Mentally struggling... Not doing well
Tuesday 88.5 or maybe .3 or maybe .2 depending where the scale is on the floor.
This is really not going at all well. I am feeling very depressed and low. Some of this is because of Ben and Lou. They are descending into divorce and the house is on the market. I feel so sad and I would love for them to stay together but not if they are going to be so unhappy.
As far as my diet is concerned I was good yesterday until later in the evening. Whilst I was cooking lunch I had a vodka and a half and then before I went to bed I ate two Biscoff biscuits. Why? I know why. I wanted something sweet, something carby. I needed a drink because I felt so low. I just wanted to cry all the time and then I let myself down. No wonder I am putting on weight doing carnivore. I am eating loads of protein and fat and then eating carbs which totally destroys everything and just means I am eating masses of calories which is making me fat.

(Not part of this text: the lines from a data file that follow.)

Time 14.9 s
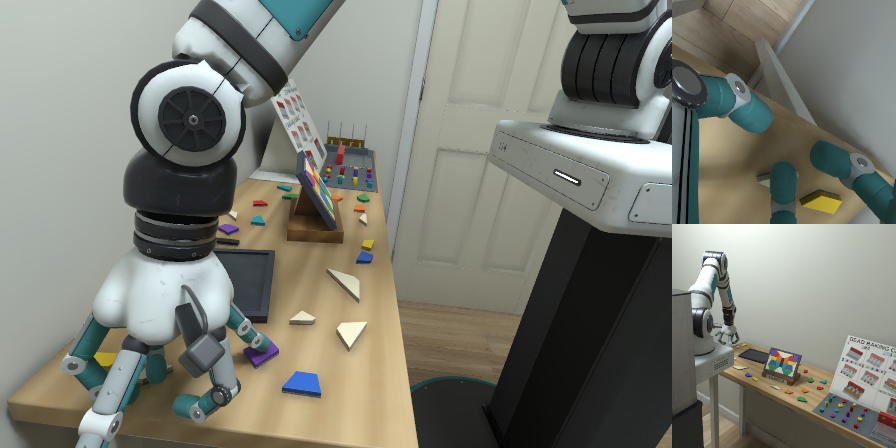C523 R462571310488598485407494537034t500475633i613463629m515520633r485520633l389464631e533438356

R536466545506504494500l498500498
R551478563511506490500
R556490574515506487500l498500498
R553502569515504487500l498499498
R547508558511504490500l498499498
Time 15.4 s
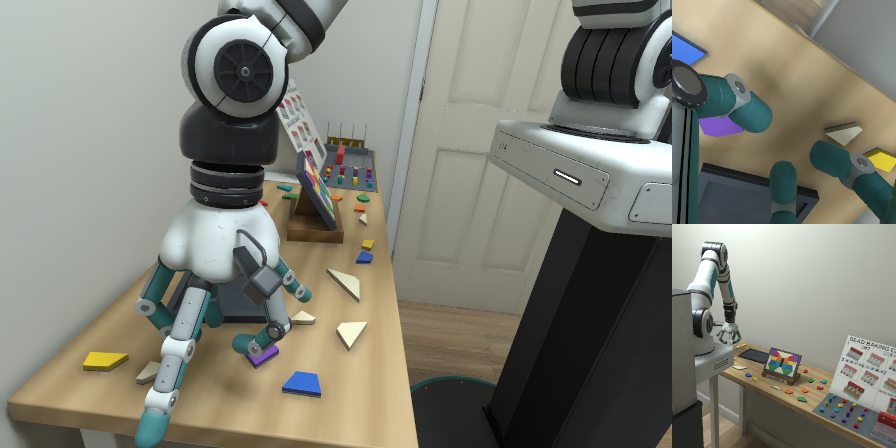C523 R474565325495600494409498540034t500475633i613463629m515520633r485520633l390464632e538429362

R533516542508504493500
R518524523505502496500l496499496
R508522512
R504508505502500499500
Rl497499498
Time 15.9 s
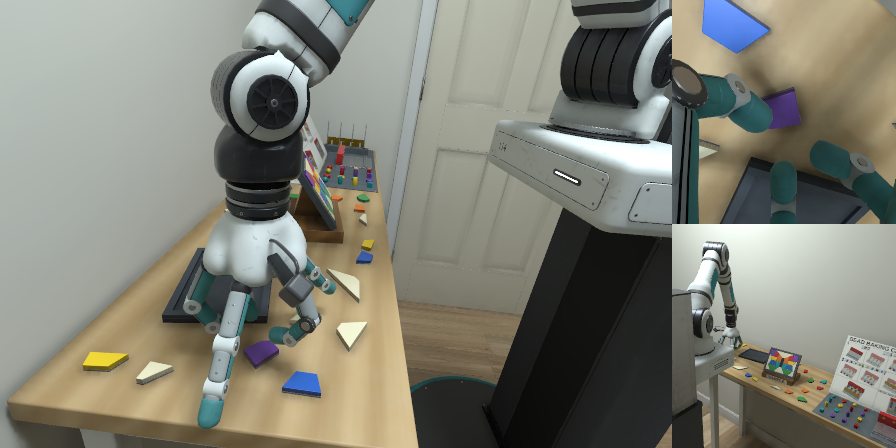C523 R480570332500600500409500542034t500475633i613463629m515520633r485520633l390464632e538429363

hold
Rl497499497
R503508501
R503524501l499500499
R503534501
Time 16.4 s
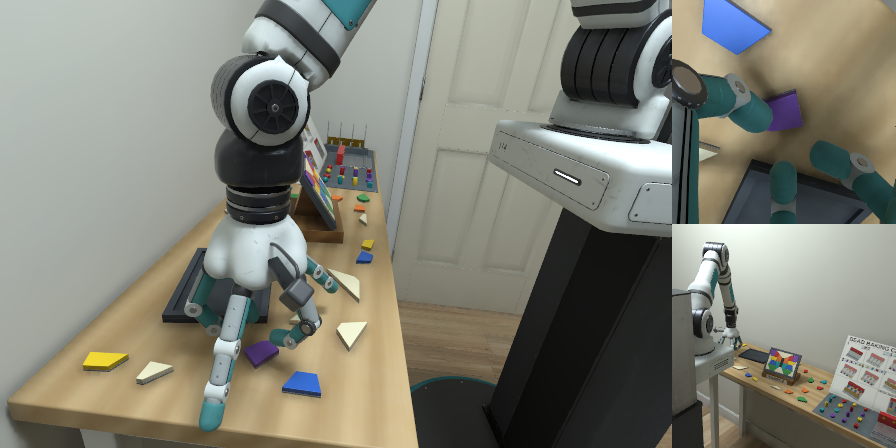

My shoulder is killing me as I have been to physio this morning. I have had a 2 egg omlette with about 4oz of cheese and cooked in butter. All good for a carnivore diet but not if you eat biscuits as well.
Tonight we will have cauliflower and leek cheese. If I make it with creme fraiche and cheese for me and a traditional roux for Mike then I will be ok. I have to do this. If it fails then where do I go? Back to low fat, low calorie? I just can't face that.
I feel very useless and a failure. I cannot go back to 90+ kilos. I just can't.
I need to buck myself up!
I DIDN'T HAVE A DRINK TODAY SO DAY 1.